Kupffer cell hyperplasia, lymphocytic and neutrophillic infiltration of portal tracts with mild neutrophillic infiltrate in hepatic lobules

Discussion

Syphilis is typically considered in the differential diagnosis of genital ulcers, generalized lymphadenopathy and a variety of mucocutaneous manifestations, especially in high-risk subjects. Most reviews note skin involvement in approximately 90% of cases[1] and abnormal liver enzyme concentrations in approximately 10%. Rarely, clinical hepatitis usually with cutaneous manifestation has also been described.[234] Many cases of syphilitic hepatitis have also been reported in HIV infected patients.[5] In Syphilitic hepatitis there is usually disproportionate elevation of the alkaline phosphatase levels.[467] Elevation in alkaline phosphatase is likely due to pericholangiolar inflammation.[5] Cases may also present with elevated AST and ALT levels.[24] Treatment for syphilis results in rapid resolution of biochemical abnormalities.[5678]

Our patient presented with signs and symptoms of hepatitis with abnormal liver function tests and prominent elevation in alkaline phosphatase levels. An initial diagnosis of alcohol or a non-hepatotropic virus causing hepatitis was made. The diagnosis of alcoholic hepatitis was erroneously made since patient was known alcoholic and viral markers for hepatitis were negative.
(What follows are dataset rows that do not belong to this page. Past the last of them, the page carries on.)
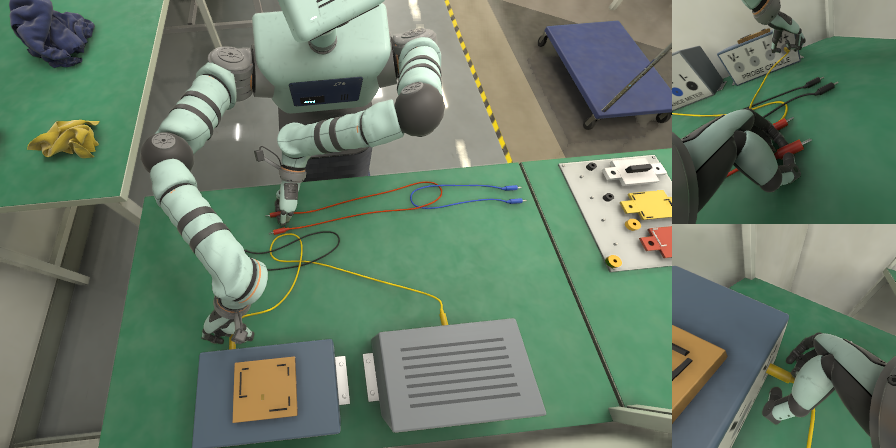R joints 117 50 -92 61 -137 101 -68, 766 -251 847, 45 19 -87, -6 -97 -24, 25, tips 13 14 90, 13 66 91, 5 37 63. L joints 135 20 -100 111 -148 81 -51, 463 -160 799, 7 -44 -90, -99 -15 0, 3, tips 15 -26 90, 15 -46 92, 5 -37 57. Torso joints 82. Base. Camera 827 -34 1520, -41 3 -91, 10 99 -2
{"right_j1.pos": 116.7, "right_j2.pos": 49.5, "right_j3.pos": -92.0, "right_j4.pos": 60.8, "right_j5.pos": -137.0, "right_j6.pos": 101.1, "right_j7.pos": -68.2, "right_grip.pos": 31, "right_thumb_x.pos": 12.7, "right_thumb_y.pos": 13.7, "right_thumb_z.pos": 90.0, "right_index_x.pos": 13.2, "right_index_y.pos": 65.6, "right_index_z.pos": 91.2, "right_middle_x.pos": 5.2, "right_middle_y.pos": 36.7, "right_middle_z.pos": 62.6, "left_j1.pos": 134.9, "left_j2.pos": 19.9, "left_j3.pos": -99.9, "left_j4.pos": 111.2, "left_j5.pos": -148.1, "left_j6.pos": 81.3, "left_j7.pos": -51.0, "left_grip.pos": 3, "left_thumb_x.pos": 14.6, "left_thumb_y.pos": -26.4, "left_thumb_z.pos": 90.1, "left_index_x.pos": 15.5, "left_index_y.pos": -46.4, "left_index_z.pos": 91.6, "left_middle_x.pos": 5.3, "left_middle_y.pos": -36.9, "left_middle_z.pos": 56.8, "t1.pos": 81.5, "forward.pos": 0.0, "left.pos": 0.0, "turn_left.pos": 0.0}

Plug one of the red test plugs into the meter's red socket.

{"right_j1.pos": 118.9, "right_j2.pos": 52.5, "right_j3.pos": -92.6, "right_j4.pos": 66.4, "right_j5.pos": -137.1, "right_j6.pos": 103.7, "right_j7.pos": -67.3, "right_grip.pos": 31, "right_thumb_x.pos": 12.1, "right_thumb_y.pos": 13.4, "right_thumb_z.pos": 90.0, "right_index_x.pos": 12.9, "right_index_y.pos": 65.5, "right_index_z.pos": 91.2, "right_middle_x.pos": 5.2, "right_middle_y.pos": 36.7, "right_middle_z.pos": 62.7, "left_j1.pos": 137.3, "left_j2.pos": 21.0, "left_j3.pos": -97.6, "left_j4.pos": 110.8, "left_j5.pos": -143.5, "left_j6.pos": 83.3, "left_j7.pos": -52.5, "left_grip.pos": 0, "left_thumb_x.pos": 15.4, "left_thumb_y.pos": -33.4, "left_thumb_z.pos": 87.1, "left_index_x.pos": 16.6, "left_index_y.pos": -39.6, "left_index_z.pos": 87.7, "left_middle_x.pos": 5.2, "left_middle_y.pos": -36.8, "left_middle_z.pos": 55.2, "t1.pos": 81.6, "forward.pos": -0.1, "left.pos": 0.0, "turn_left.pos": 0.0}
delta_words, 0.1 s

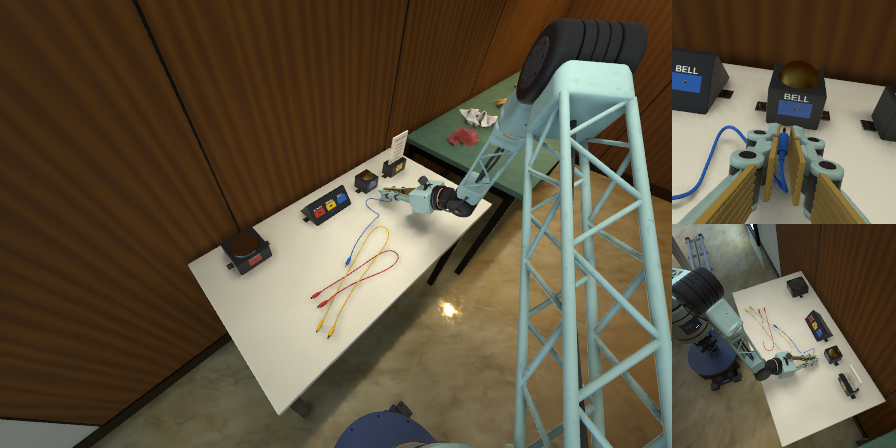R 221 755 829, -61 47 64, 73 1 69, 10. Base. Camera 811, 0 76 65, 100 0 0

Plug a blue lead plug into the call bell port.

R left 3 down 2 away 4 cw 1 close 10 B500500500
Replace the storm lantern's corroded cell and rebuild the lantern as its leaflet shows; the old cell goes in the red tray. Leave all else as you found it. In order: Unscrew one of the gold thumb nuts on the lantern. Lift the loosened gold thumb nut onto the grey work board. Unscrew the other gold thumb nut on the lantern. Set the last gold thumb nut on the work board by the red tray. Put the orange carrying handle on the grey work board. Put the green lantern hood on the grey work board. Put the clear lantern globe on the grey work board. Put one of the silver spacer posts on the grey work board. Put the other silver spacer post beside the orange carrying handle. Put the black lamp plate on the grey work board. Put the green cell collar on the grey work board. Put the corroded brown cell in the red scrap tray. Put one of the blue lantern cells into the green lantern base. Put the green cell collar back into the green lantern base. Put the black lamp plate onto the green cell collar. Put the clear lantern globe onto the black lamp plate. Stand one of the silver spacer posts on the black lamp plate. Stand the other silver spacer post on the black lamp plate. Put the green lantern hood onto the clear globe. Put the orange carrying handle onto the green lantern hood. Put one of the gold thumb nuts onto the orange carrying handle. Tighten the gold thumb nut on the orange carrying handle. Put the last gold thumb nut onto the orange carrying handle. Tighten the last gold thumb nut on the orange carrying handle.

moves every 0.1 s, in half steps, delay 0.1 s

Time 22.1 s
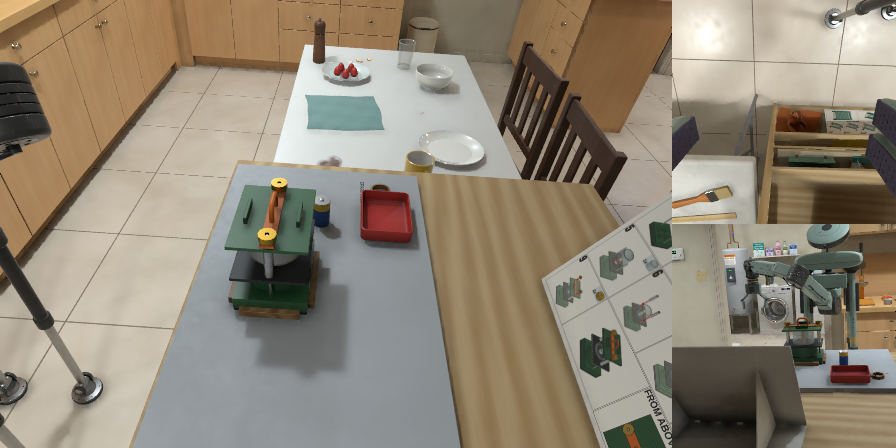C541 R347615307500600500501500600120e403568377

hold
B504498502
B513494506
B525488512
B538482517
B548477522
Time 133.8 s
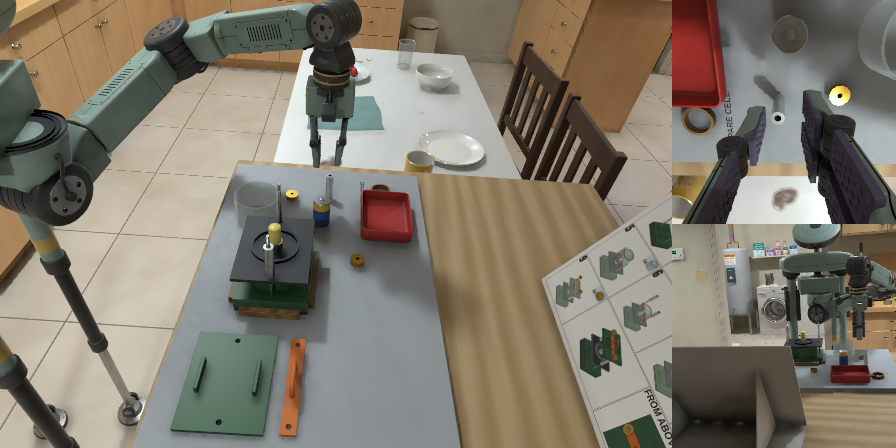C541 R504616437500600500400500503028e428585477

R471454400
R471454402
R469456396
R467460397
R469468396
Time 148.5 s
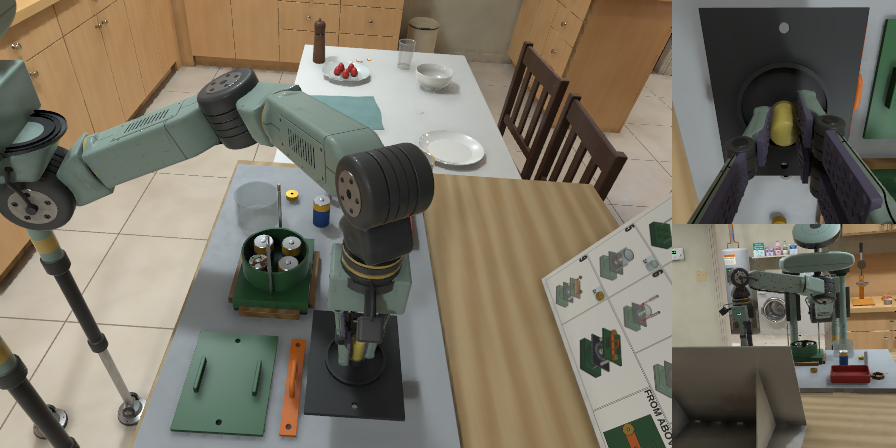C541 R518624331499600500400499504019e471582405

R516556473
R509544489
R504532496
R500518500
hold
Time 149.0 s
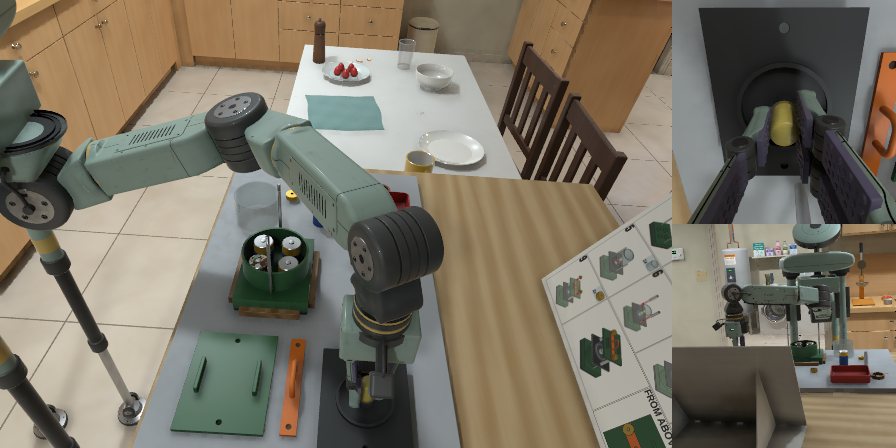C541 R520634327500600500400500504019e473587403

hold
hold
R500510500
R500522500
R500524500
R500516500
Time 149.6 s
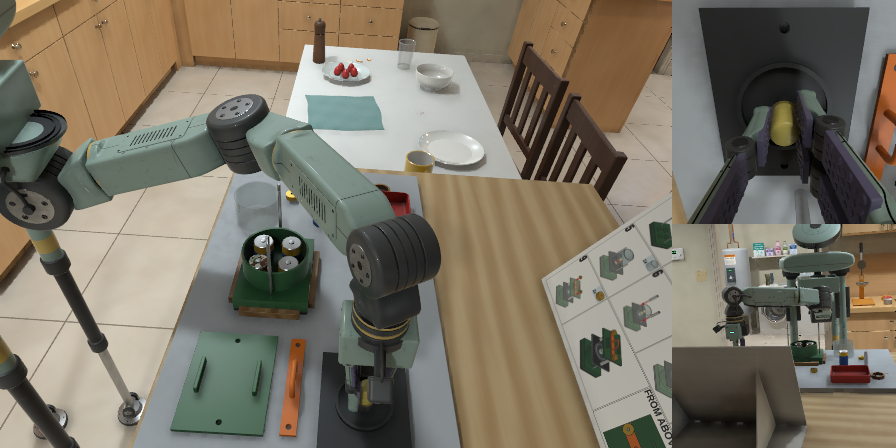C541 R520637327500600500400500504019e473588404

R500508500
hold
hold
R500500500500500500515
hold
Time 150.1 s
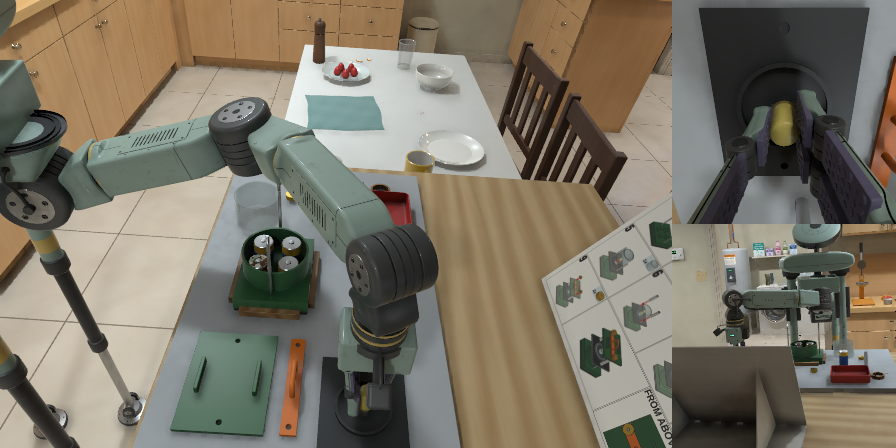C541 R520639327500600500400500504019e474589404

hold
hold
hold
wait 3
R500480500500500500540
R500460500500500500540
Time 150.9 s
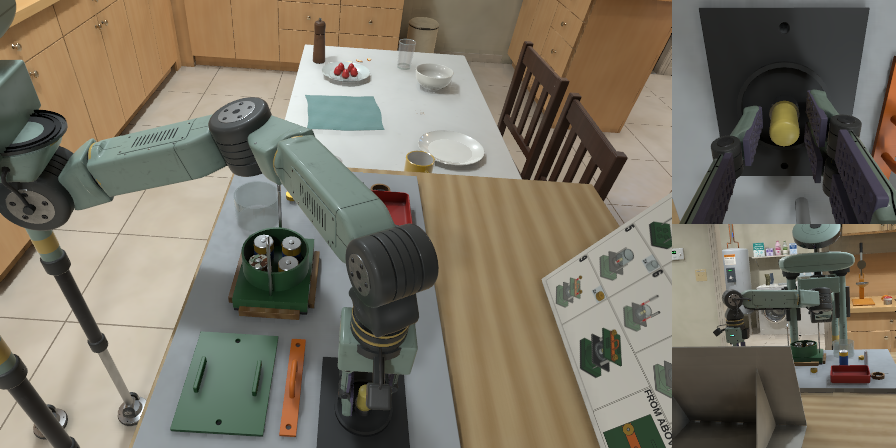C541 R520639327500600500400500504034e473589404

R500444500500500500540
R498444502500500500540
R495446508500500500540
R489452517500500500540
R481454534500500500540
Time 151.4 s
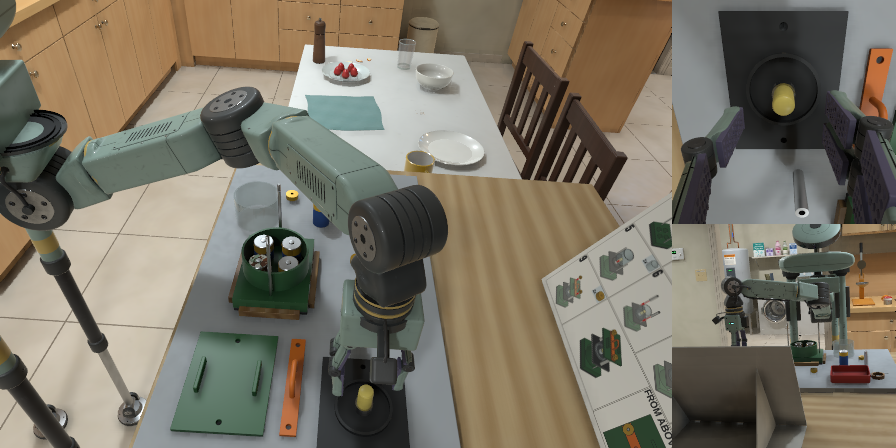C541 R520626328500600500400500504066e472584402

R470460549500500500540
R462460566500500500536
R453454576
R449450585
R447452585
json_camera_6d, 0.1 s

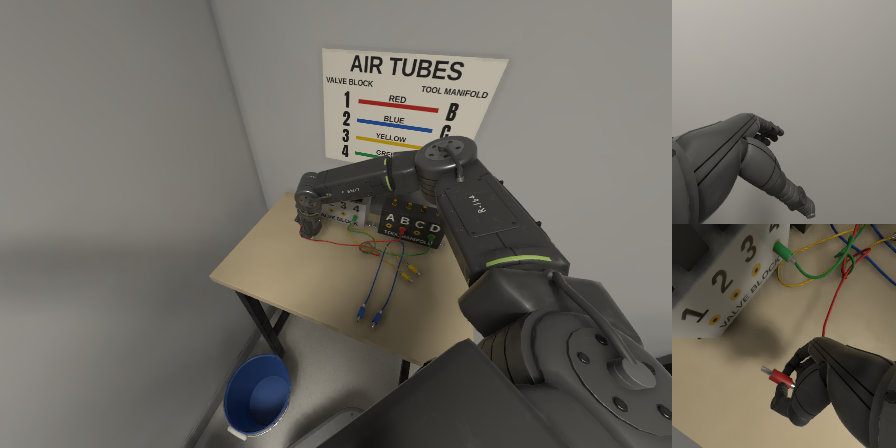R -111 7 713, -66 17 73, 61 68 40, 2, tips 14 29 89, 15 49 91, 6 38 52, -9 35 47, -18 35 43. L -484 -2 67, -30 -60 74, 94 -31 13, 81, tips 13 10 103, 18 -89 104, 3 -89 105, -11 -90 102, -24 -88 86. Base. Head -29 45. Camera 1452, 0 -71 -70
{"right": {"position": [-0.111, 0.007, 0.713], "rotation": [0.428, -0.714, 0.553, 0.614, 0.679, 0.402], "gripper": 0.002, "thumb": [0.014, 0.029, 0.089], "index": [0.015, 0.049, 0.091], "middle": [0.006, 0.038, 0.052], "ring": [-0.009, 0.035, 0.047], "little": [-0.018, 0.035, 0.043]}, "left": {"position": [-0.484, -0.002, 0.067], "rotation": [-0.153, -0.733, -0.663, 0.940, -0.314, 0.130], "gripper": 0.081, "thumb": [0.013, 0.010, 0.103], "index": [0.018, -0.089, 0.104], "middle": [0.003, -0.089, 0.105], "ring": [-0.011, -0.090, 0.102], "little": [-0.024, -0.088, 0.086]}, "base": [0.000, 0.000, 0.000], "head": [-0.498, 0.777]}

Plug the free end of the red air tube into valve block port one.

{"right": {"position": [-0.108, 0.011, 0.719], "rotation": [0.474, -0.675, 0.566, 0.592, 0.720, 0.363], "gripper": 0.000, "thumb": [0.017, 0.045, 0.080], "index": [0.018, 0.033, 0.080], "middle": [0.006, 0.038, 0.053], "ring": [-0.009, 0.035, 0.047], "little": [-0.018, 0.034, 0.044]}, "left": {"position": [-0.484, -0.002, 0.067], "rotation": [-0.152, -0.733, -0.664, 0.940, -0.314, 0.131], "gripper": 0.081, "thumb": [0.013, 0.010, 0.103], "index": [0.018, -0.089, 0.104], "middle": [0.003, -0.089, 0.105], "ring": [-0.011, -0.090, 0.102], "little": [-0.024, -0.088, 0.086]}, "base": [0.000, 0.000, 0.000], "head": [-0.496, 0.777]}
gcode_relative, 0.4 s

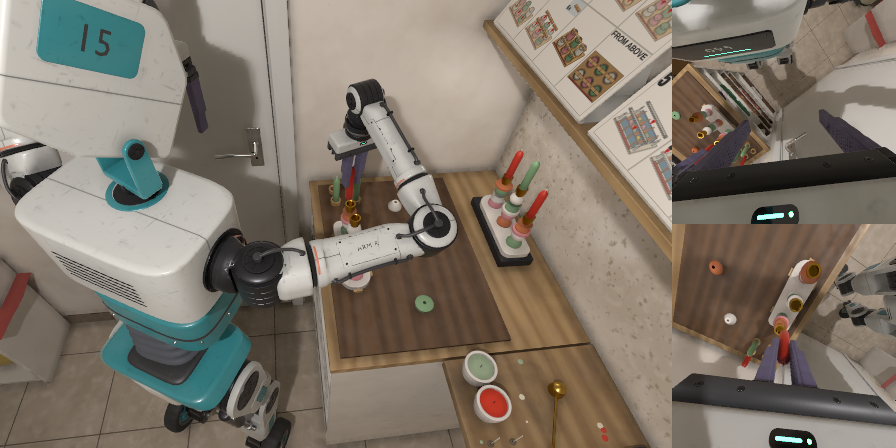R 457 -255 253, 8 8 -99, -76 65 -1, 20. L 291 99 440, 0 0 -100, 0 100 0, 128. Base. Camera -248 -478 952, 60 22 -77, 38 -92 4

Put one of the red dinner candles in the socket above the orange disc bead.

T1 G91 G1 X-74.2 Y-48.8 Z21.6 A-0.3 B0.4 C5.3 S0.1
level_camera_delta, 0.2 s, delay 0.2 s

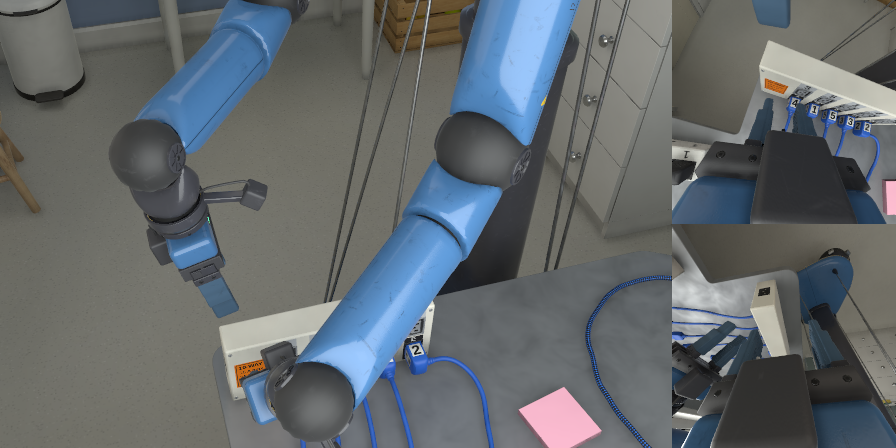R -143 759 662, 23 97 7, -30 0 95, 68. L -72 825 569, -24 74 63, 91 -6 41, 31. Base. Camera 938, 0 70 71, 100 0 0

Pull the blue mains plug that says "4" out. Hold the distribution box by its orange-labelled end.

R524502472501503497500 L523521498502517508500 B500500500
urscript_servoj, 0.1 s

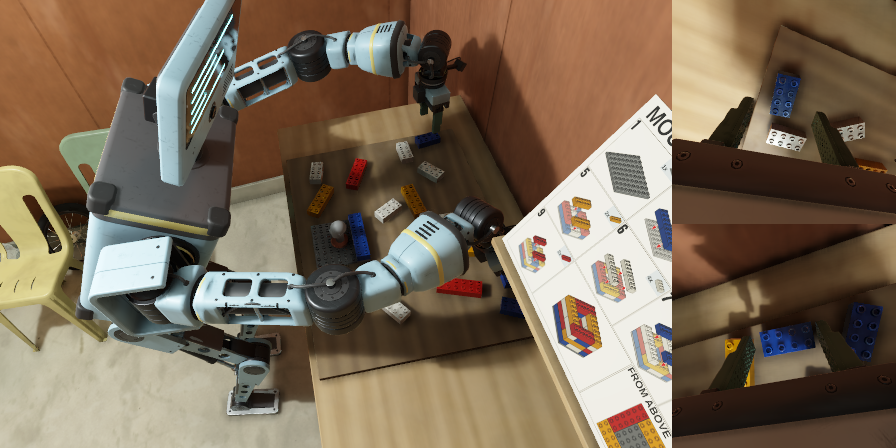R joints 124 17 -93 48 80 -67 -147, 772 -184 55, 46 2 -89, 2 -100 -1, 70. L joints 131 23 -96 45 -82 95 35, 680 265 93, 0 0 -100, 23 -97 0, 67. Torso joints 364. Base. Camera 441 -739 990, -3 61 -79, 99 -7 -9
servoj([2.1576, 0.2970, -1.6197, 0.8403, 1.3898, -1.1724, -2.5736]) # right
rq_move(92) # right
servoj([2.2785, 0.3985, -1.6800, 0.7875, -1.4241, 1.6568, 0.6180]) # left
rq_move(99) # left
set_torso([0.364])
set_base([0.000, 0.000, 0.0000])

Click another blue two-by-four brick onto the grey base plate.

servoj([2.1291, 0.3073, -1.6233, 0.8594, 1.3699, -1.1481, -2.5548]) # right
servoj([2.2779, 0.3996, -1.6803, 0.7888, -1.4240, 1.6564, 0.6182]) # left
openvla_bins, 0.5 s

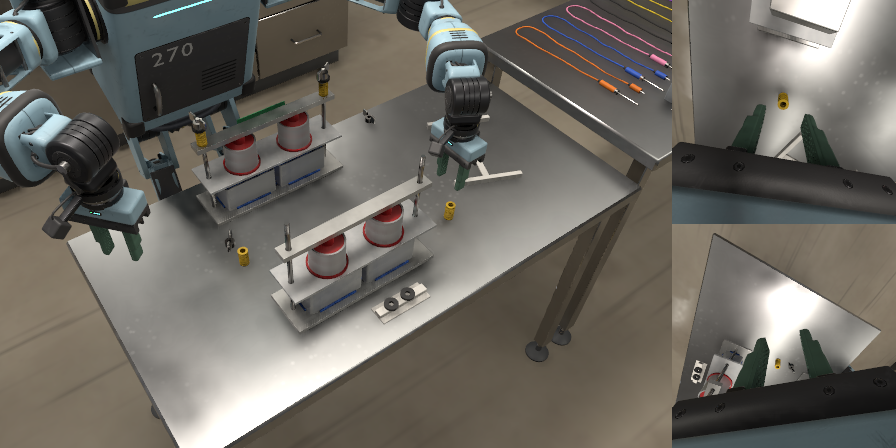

However, the diagnosis of secondary syphilis with syphilitic hepatitis was confirmed when later he presented with typical mucocutaneous manifestations of secondary syphilis, high titres of VDRL, positive TPHA, no evidence of fatty changes in liver in ultrasound abdomen, PET scan showing hepatomegaly with multiple lymphadenopathy and liver biopsy suggestive of syphilitic hepatitis. Implication of syphilis as a cause of hepatitis was based on the characteristic liver enzyme pattern, with more prominent elevation in the alkaline phosphatase level, negative serology for hepatotropic viruses and the rapid resolution of symptoms and biochemical abnormalities with therapy.

The purpose of reporting this case is to present an uncommon manifestation of secondary syphilis in the form of hepatitis, its good response to conventional treatment with Benzathine Penicillin and to keep it as a differential diagnosis in young sexually active patients.

What is new?

The diagnosis of hepatitis of undetermined aetiology several weeks preceding the recognition of syphilis, as in our patient, is unusual. Itching can be present in secondary syphilis, however, intense itching described by our patient as “nightmare” is unknown.